I was expecting 'from_ref' to be deleted when each execution of the returned lambda runs. Here's my reasoning: once count_up_in_2s is run, from_ref is popped off the stack, yet because the returned lambda isn't neccessarily ran straight away, since it's returned, there isn't another reference in existence for a brief period until the same reference is pushed back on when the lambda is actually run, so shouldn't shared_ptr's reference count hit zero and then delete the data?

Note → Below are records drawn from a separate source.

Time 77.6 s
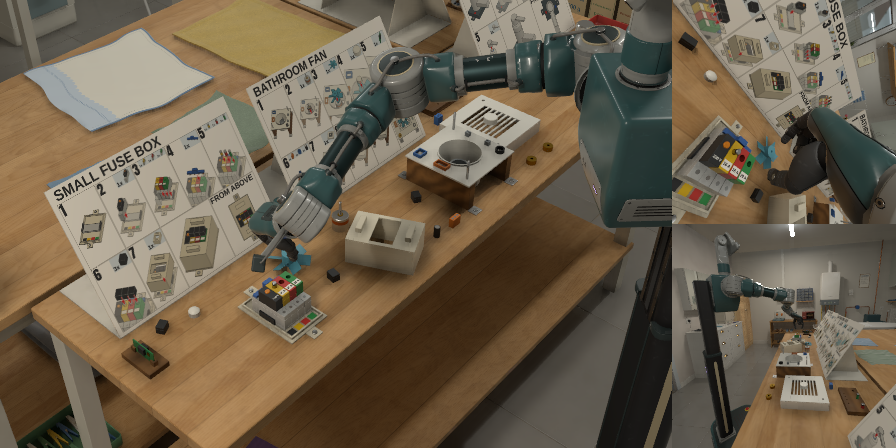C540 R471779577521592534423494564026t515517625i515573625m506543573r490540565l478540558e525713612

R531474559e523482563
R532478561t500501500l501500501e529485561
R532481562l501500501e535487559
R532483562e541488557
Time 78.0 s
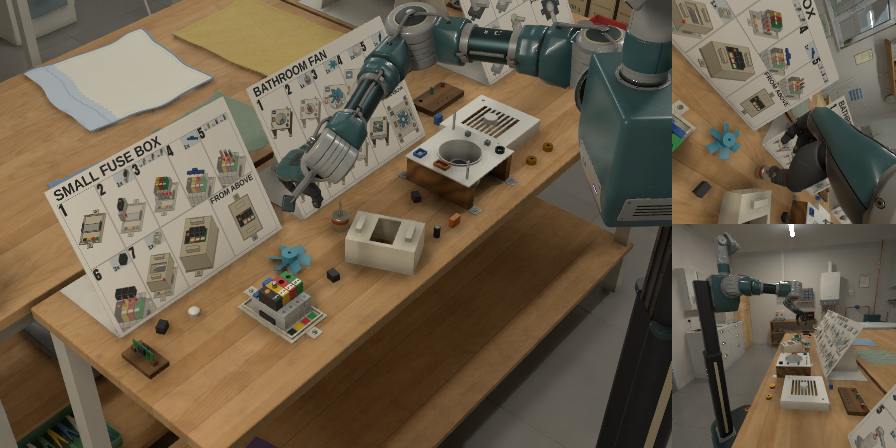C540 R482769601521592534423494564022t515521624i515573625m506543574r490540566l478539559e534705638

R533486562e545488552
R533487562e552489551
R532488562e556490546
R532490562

Unless C++11's lambda capturing is a great deal more clever than I'm giving it credit for, which if it is, I'll be pleased. If this is the case, can I assume that C++11's variable capturing will allow all the lexical scoping/closure trickery a la Lisp as long as /something/ is taking care of dynamically allocated memory? Can I assume that all captured references will stay alive until the lambda itself is deleted, allowing me to use smart_ptrs in the above fashion?

If this is as I think it is, doesn't this mean that C++11 allows expressive higher-order programming? If so, I think the C++11 committee did an excellent job =)

Answer 1

The lambda captures from_ref by value, so it makes a copy. Because of this copy, the ref count is not 0 when from_ref gets destroyed, it is 1 because of the copy that still exists in the lambda.

Answer 2

The following:

std::shared_ptr<int> from_ref(new int(from));
return [from_ref]() { return *from_ref += 2; };

is mostly equivalent to this:

std::shared_ptr<int> from_ref(new int(from));
class __uniqueLambdaType1432 {
  std::shared_ptr<int> capture1;
 public:        
  __uniqueLambdaType1432(std::shared_ptr<int> capture1) :
    capture1(capture1) { 
  }
  decltype(*capture1 += 2) operator ()() const {
    return *capture1 += 2;
  }
};
return __uniqueLambdaType1432(from_ref);

where __uniqueLambdaType1432 is a program-globally unique type distinct from any other, even other lambda types generated by a lexically identical lambda expression. Its actual name is not available to the programmer, and besides the object resulting from the original lambda expression, no other instances of it can be created because the constructor is actually hidden with compiler magic.

Answer 3

from_ref is captured by value.

Your reasoning works if you substitute

return [from_ref]() { return *from_ref += 2; };

with

return [&from_ref]() { return *from_ref += 2; };